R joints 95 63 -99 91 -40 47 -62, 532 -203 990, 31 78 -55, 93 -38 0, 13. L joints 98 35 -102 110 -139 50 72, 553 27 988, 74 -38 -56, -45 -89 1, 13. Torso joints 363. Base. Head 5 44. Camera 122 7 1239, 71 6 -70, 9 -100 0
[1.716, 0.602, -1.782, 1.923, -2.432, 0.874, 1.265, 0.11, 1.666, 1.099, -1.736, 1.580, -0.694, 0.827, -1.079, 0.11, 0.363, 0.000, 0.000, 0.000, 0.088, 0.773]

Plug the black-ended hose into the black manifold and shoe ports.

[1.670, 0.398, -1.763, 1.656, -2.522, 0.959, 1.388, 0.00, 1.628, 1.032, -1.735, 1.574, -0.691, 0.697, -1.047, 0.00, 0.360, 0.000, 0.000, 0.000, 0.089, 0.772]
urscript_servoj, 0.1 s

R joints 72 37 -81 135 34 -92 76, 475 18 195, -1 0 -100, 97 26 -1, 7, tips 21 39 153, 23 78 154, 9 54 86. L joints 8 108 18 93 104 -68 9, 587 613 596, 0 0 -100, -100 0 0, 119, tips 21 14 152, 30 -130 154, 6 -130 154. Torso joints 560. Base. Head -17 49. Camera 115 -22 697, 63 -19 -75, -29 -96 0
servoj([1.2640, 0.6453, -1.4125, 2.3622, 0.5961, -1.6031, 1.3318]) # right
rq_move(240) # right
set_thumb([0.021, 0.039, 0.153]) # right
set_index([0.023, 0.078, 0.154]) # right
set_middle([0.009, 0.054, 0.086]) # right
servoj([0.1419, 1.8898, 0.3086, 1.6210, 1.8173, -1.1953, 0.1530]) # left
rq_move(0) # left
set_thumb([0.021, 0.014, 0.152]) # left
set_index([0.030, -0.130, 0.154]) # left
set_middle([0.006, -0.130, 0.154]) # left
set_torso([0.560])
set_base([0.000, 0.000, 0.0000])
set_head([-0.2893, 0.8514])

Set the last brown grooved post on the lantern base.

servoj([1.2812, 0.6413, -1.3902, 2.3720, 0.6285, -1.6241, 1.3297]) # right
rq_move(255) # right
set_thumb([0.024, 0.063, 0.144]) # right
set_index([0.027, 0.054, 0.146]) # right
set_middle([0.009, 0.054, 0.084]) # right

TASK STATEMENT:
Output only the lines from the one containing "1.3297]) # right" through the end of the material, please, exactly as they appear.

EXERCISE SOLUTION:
servoj([1.2812, 0.6413, -1.3902, 2.3720, 0.6285, -1.6241, 1.3297]) # right
rq_move(255) # right
set_thumb([0.024, 0.063, 0.144]) # right
set_index([0.027, 0.054, 0.146]) # right
set_middle([0.009, 0.054, 0.084]) # right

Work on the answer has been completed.